AkdÄ Drug-Safety-Mail 06–2015 vom 30.3.2015
Information zu Sofosbuvir und möglichen Wechselwirkungen: Bei gleichzeitiger Anwendung von Sofosbuvir-Kombinationen zur Hepatitis-C-Behandlung und anderen Arzneimitteln, die Bradykardie verursachen, informiert das BfArM über ein mögliches Risiko von Herzrhythmusstörungen, insbesondere von symptomatischen Bradykardien.
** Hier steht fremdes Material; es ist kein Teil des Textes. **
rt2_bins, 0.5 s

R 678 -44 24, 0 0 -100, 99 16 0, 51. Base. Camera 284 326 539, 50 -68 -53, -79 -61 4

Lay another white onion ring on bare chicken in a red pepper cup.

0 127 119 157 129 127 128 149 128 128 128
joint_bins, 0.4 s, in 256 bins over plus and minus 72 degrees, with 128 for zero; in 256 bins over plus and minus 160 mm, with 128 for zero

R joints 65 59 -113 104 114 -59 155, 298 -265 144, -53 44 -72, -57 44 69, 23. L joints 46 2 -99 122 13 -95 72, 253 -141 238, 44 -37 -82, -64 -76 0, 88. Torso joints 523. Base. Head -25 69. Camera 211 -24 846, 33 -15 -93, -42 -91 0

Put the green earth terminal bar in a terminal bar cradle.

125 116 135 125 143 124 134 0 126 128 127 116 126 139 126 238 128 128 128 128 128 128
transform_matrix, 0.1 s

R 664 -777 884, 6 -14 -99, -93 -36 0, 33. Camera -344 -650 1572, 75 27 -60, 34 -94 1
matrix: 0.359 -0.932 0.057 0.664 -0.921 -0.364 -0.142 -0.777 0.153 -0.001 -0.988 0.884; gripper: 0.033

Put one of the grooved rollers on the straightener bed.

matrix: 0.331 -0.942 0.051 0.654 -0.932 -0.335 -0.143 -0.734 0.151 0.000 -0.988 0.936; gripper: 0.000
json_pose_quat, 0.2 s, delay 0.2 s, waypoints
Das Risiko besteht, wenn Sofosbuvir in Kombination mit Ledipasvir, Daclatasvir oder Simeprevir angewendet wird und gleichzeitig andere Arzneimittel eingenommen werden, die eine Bradykardie verursachen können (z.B. Amiodaron, Betablocker). Bis zum Abschluss des europäischen Bewertungsverfahrens hierzu werden bei entsprechend behandelten Patienten engmaschige EKG-Kontrollen empfohlen. Die Patienten sollten über das Risiko und mögliche Symptome von bradykarden Herzrhythmusstörungen (z.B. Schwächegefühl, Schwindel, starke Müdigkeit, Kurzatmigkeit, Brustschmerz, Verwirrtheit, Gedächtnisstörungen) aufgeklärt und aufgefordert werden, in solchen Fällen schnellstmöglich ärztlichen Rat einzuholen. Eine bereits laufende Therapie mit diesen Arzneimitteln sollte nicht ohne vorherige ärztliche Beratung abgesetzt werden.